Licenziato per una sigaretta nel 2002, reintegrato al lavoro dopo 15 anni. La storia di Luigi Nicola Carnevale, operaio foggiano della Sata di Melfi, sta facendo discutere dopo la sentenza della Cassazione che gli ha dato ragione. L’azienda di componenti per auto lo aveva licenziato nel giugno del 2002 per “aver fumato durante l’attività lavorativa”. La svolta per Cardinale, oggi cinquantenne, è arrivata con la decisione della suprema corte per il reintegro definitivo in azienda.
Secondo la prima contestazione, Carnevale era colpevole non solo di aver fumato quando non avrebbe dovuto ma anche di altre presunte inadempienze “non conformi alle istruzioni ricevute”, come ad esempio “inciampare in un pallet e procurarsi volontariamente un infortunio”. Accuse cadute nei vari gradi di giudizio, fino all’appello davanti alla Corte di Potenza del 2014 che non aveva accolto la posizione dell’azienda ritenendo che gli errori commessi sul luogo di lavoro erano spiegabili considerando che “soltanto il giorno precedente era stato assegnato a quella postazione”.

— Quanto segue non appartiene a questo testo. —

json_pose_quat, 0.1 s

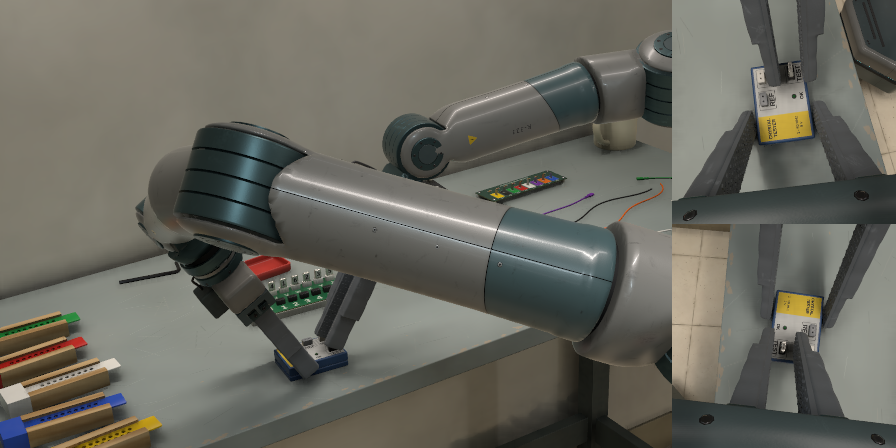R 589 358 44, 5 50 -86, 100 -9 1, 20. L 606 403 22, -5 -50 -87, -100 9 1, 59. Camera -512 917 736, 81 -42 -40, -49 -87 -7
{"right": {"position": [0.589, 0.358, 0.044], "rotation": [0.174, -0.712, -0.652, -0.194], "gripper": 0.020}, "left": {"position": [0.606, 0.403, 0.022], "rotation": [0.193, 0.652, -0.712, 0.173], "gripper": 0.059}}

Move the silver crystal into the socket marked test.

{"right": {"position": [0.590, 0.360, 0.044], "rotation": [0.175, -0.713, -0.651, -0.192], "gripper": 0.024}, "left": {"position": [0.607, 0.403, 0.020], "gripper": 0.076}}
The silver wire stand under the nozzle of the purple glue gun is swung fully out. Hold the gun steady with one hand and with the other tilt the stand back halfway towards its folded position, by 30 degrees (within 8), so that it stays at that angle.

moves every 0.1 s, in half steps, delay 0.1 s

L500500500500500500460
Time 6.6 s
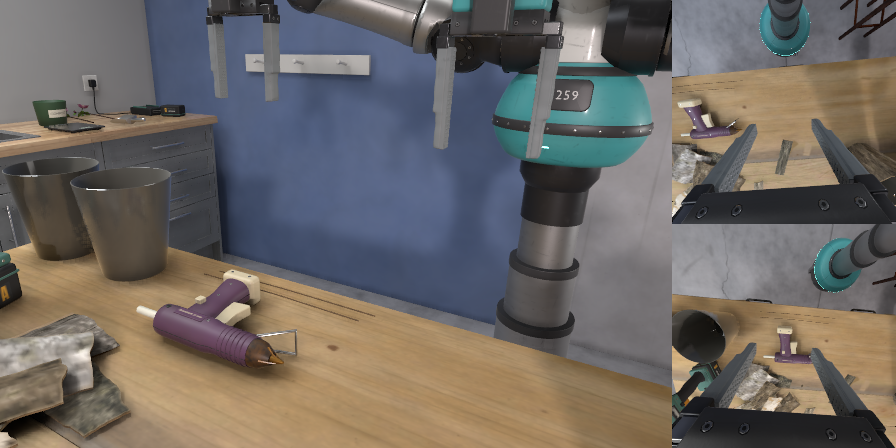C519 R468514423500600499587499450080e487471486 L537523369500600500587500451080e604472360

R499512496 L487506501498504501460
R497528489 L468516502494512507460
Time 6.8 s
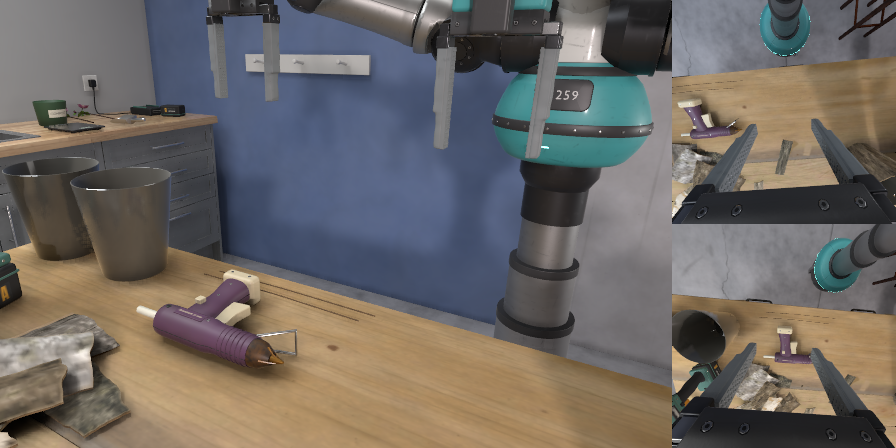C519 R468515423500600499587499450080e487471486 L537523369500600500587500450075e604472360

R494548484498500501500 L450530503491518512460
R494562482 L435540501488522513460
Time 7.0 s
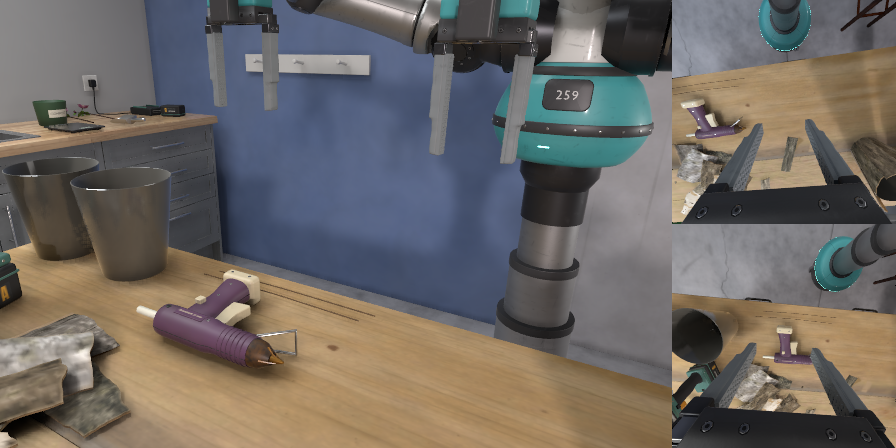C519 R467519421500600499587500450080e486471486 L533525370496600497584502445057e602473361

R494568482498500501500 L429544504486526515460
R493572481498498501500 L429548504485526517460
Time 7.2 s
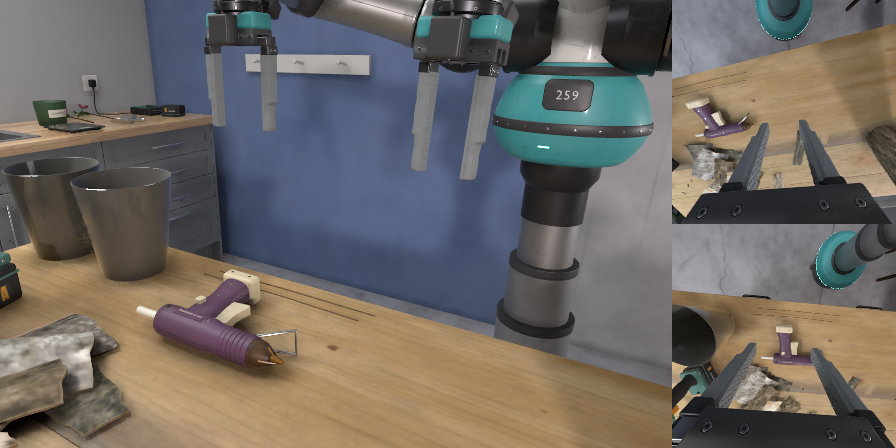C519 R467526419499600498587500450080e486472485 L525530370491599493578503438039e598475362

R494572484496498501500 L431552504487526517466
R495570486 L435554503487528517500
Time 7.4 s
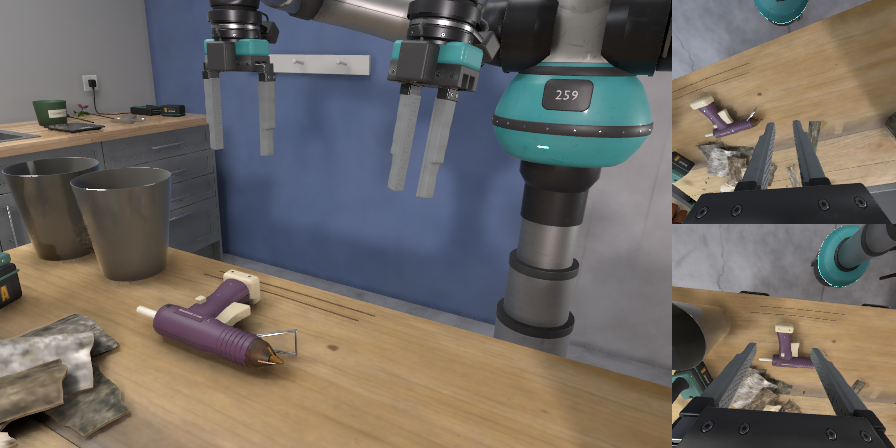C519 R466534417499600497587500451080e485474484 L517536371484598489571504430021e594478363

Il problema, però, restava la sigaretta che l’accusato – assistito dall’avvocato Antonio Leccisotti – confessava di aver fumato, sottolineando però che in fabbrica non c’erano cartelli che lo vietavano. Per i giudici, considerate le vicende, il licenziamento fu un provvedimento “del tutto sproporzionato”. L’azienda era già stata obbligata al reintegro, ma aveva fatto appello due anni fa. Appello che la Suprema corte ha respinto, dando definitivamente ragione all’operaio.